Omar Niño Romero (born 12 May 1976) is a Mexican former professional boxer who competed from 1995 to 2016. He held the WBC light flyweight title in 2010.

==Professional career==
Known as "Giant Killer", he is the former WBC Light Flyweight Champion, defeating Brian Viloria in a major upset in August 2006 for the title. In his next fight, Niño Romero fought Viloria in a rematch to a majority draw decision and a retention of his title on November 18, 2006 in Las Vegas, Nevada. The win was marred with controversy, as Niño allegedly tested positive for methamphetamine in his post-fight urinalysis following the bout with Viloria. Ultimately, he was stripped of his title in February 2007, and suspended for nine months and fined by the Nevada State Athletic Commission the following month.
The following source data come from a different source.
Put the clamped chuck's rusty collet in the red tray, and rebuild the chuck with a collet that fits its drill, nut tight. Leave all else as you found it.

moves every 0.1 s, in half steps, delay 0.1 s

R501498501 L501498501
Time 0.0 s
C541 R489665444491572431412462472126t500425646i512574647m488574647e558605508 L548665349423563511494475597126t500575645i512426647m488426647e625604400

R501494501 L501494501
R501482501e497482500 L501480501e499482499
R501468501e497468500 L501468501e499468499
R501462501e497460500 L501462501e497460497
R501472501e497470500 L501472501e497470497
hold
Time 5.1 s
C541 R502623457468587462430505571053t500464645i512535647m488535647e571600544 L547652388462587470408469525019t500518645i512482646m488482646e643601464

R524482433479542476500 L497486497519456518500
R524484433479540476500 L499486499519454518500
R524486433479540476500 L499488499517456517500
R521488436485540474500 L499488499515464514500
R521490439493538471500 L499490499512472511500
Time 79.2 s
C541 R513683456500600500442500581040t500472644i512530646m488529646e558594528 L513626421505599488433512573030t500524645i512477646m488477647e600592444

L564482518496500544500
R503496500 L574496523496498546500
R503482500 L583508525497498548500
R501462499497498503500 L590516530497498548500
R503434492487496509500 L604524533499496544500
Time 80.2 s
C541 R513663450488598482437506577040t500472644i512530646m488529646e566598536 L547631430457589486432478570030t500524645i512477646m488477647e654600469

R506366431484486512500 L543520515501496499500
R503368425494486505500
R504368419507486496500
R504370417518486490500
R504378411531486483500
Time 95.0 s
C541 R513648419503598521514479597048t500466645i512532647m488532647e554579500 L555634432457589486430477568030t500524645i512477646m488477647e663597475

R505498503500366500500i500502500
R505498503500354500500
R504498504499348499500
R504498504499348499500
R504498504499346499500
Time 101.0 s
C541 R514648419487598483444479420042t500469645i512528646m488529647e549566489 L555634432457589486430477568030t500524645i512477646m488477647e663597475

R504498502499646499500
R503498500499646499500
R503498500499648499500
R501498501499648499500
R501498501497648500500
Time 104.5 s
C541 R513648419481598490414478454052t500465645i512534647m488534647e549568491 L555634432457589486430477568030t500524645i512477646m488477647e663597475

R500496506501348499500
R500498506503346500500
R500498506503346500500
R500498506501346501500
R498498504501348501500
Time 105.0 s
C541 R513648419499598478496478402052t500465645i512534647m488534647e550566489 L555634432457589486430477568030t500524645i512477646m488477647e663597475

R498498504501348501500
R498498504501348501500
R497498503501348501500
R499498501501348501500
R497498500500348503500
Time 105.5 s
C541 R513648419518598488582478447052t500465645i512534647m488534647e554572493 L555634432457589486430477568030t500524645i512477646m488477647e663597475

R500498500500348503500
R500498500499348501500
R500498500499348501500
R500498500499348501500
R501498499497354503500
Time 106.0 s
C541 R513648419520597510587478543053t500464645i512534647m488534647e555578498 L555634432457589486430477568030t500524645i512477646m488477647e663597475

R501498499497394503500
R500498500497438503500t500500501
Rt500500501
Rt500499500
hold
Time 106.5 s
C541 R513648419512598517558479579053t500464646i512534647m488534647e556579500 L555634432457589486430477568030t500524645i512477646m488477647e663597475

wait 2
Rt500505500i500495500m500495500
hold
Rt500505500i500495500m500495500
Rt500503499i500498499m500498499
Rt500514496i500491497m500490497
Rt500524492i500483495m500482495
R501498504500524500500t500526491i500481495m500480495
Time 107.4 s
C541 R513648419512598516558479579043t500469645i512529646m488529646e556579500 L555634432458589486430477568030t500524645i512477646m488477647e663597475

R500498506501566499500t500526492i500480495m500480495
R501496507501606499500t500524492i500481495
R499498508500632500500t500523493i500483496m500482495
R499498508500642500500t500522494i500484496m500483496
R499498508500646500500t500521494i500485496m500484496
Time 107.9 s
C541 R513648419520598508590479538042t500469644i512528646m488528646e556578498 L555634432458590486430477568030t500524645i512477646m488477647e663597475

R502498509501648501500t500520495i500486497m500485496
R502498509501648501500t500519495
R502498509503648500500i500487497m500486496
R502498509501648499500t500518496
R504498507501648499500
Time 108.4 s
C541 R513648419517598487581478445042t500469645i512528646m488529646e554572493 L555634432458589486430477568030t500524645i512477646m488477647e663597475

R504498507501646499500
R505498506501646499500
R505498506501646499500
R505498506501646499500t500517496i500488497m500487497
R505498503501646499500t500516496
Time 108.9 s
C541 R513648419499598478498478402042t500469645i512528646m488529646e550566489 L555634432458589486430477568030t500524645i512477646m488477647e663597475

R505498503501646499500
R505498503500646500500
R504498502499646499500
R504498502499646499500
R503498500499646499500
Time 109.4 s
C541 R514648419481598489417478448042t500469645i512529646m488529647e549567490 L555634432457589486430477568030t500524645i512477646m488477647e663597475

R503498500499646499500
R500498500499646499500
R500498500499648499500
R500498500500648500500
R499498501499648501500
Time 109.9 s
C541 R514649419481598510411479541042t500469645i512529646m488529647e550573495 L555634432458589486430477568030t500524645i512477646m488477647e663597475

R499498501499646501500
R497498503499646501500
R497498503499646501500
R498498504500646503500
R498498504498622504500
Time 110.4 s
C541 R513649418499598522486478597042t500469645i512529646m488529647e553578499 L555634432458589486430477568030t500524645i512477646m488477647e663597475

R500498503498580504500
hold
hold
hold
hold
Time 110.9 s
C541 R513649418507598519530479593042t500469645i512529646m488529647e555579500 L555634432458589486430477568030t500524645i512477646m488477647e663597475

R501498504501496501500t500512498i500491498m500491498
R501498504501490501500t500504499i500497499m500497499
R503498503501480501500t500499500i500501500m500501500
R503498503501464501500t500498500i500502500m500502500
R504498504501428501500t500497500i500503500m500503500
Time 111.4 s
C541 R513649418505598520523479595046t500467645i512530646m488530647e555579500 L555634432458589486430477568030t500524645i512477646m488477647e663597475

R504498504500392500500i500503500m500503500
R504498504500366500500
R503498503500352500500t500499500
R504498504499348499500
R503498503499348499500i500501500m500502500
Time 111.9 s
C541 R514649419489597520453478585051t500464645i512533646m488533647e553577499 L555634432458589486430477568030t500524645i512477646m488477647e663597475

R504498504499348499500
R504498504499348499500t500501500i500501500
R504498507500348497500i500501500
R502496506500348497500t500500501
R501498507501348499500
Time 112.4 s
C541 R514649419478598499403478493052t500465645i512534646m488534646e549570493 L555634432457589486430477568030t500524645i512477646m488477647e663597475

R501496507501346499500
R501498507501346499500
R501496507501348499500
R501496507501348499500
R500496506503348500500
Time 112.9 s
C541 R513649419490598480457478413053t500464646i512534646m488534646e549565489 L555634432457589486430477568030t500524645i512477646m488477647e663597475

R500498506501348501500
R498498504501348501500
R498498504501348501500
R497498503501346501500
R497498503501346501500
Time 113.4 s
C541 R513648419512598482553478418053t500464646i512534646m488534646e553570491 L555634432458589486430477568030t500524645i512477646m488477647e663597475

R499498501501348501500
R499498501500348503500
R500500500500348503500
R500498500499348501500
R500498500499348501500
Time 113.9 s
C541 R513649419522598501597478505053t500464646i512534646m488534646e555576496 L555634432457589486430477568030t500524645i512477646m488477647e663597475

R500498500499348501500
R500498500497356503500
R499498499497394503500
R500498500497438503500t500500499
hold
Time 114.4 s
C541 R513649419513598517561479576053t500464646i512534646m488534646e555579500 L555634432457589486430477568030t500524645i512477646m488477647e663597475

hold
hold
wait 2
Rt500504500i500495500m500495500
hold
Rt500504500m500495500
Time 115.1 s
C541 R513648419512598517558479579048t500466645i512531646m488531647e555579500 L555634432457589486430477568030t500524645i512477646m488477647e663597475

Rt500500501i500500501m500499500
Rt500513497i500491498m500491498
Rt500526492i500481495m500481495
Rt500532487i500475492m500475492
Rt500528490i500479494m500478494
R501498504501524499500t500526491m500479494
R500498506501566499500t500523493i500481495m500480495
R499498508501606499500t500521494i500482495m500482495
He fought Rodel Mayol on February 27, 2010, in Mayol's first defense of the WBC light flyweight title at the Coliseo Olimpico de la UG in Guadalajara, Jalisco, Mexico. The bout ended with a controversial technical draw after three rounds. Despite being knocked down and out, Mayol was able to retain his WBC junior flyweight title. Mayol was hit by Romero with some "low blows.” and followed these punches with a punch to the head.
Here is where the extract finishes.